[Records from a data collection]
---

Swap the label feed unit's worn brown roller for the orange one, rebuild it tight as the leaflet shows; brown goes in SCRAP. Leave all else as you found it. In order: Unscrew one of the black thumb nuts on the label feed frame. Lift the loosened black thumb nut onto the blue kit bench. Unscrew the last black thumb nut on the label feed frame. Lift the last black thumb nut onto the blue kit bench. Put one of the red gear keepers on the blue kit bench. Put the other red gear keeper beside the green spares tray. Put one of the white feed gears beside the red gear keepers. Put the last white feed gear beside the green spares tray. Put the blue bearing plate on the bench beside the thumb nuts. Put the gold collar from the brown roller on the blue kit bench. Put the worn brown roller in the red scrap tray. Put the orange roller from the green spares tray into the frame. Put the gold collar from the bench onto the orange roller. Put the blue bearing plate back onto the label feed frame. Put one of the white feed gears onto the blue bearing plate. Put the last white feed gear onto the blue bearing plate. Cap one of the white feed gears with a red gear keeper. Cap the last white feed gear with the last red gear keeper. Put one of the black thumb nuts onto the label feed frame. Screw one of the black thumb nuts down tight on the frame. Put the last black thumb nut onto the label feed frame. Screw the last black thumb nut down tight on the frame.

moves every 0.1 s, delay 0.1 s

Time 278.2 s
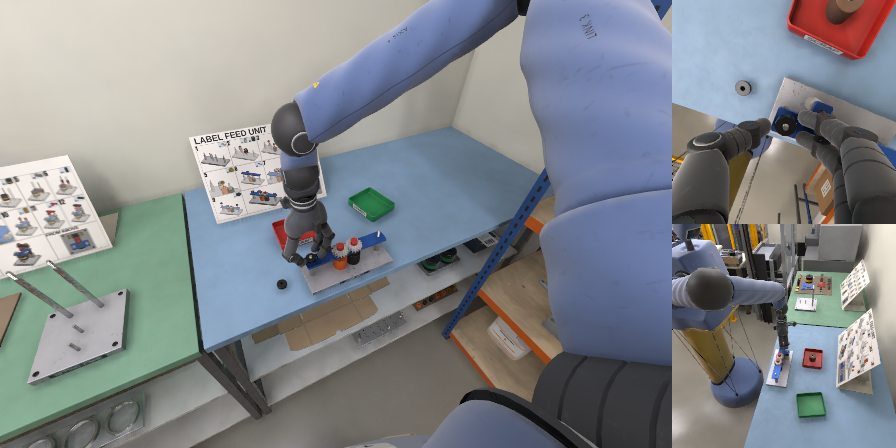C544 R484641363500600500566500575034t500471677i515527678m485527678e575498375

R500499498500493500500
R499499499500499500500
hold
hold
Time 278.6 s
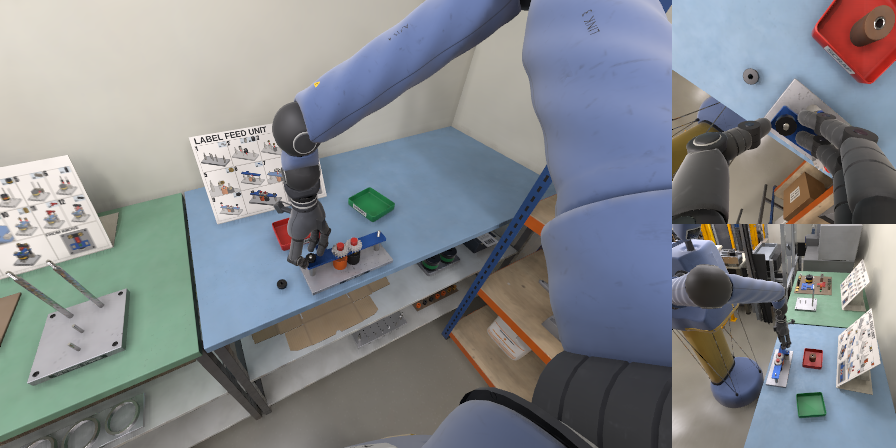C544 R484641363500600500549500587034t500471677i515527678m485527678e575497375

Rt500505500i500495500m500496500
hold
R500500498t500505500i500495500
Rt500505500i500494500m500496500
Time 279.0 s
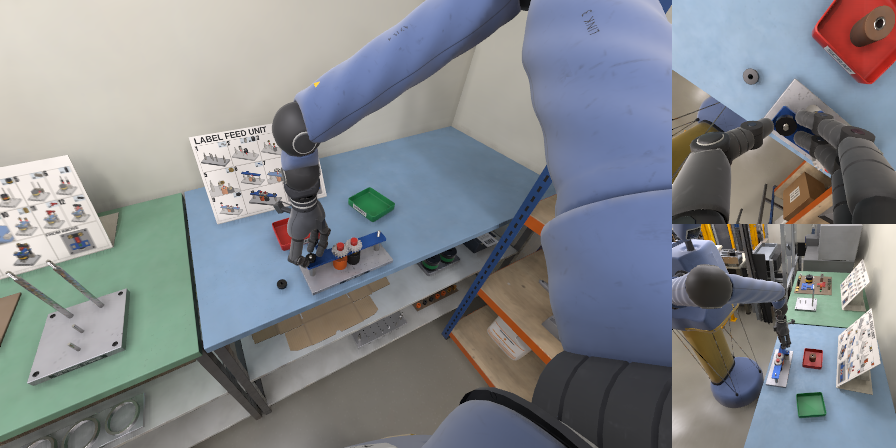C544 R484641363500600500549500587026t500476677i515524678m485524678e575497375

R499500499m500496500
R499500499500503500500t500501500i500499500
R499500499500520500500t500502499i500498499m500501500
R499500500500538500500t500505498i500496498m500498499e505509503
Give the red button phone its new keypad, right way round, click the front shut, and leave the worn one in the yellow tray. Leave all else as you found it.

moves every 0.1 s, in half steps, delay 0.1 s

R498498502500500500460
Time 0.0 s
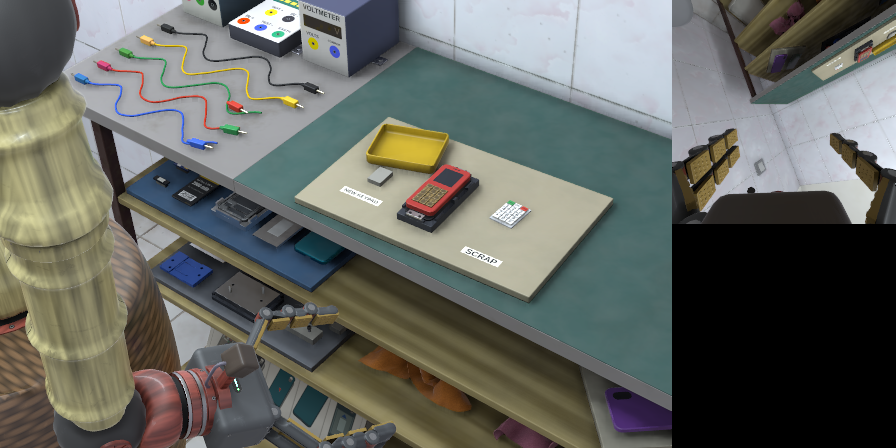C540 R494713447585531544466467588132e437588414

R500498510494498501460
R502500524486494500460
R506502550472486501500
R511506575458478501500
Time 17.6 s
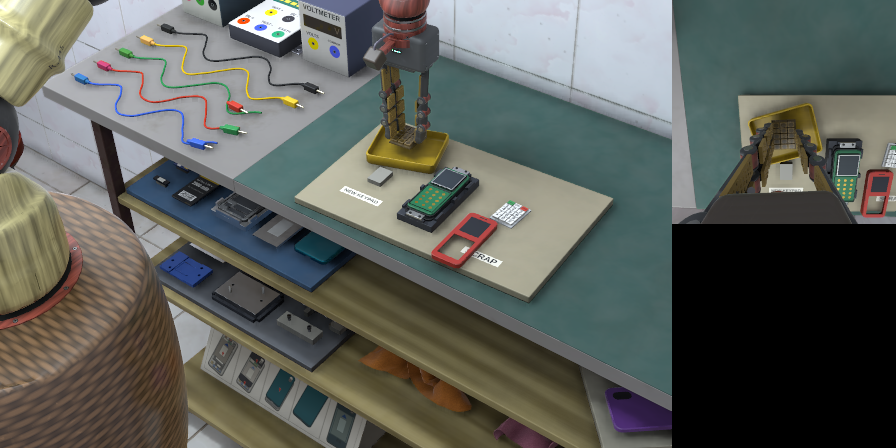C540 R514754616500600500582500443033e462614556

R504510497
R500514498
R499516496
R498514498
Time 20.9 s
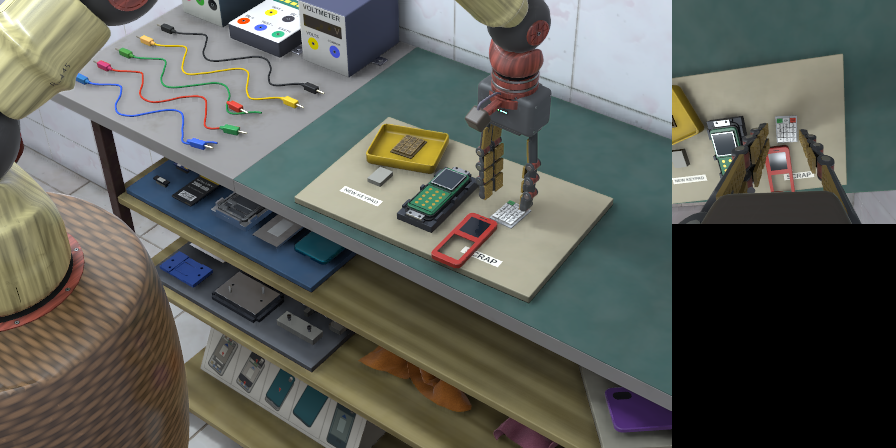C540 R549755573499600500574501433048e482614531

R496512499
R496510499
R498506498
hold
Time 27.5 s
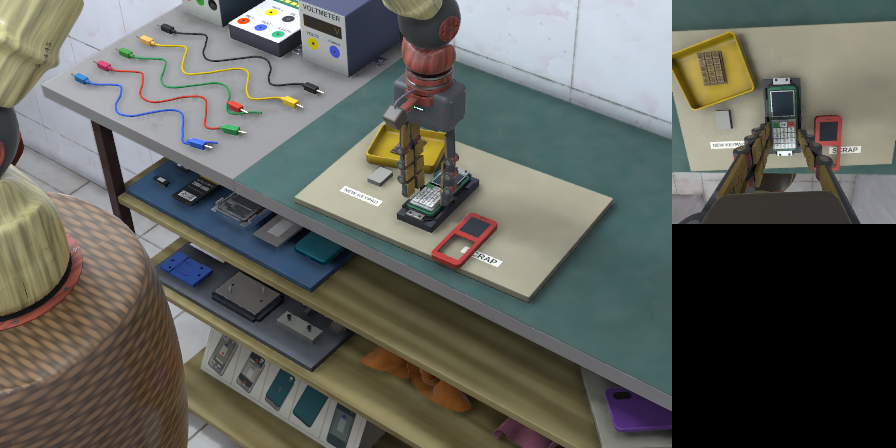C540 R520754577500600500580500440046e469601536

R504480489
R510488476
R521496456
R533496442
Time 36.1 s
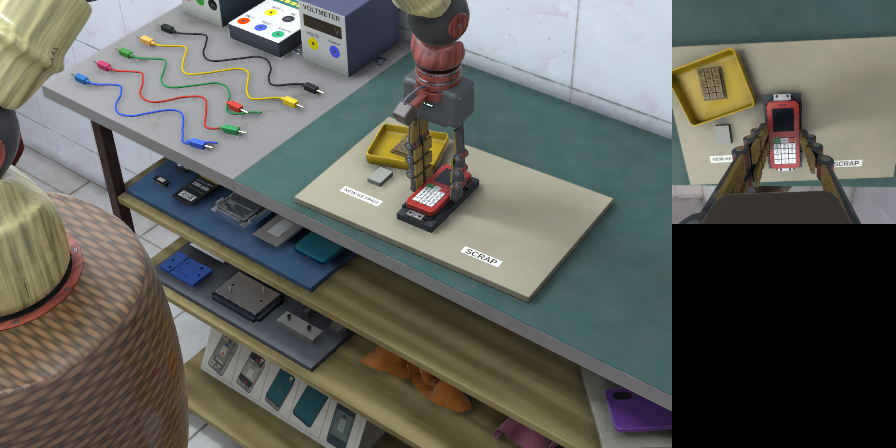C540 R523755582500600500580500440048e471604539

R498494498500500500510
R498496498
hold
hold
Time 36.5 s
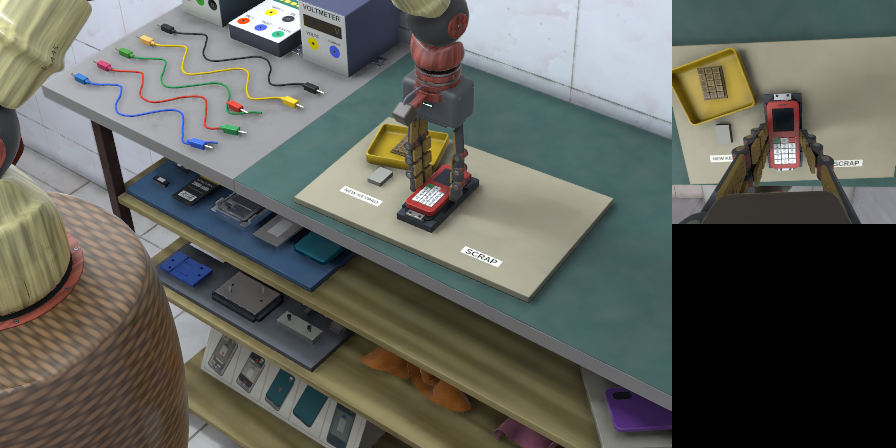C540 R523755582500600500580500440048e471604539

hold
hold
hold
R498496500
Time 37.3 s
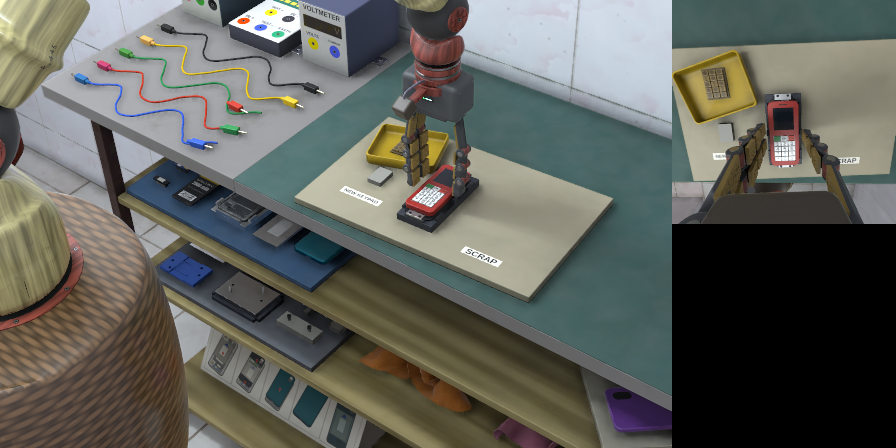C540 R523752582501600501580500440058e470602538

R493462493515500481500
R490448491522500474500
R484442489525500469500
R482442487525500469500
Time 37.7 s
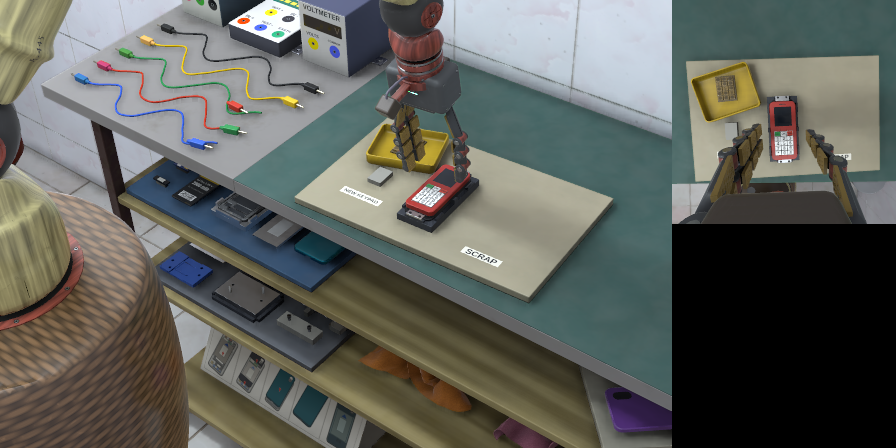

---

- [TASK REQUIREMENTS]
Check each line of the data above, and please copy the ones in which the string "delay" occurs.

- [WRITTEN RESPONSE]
moves every 0.1 s, delay 0.1 s
moves every 0.1 s, in half steps, delay 0.1 s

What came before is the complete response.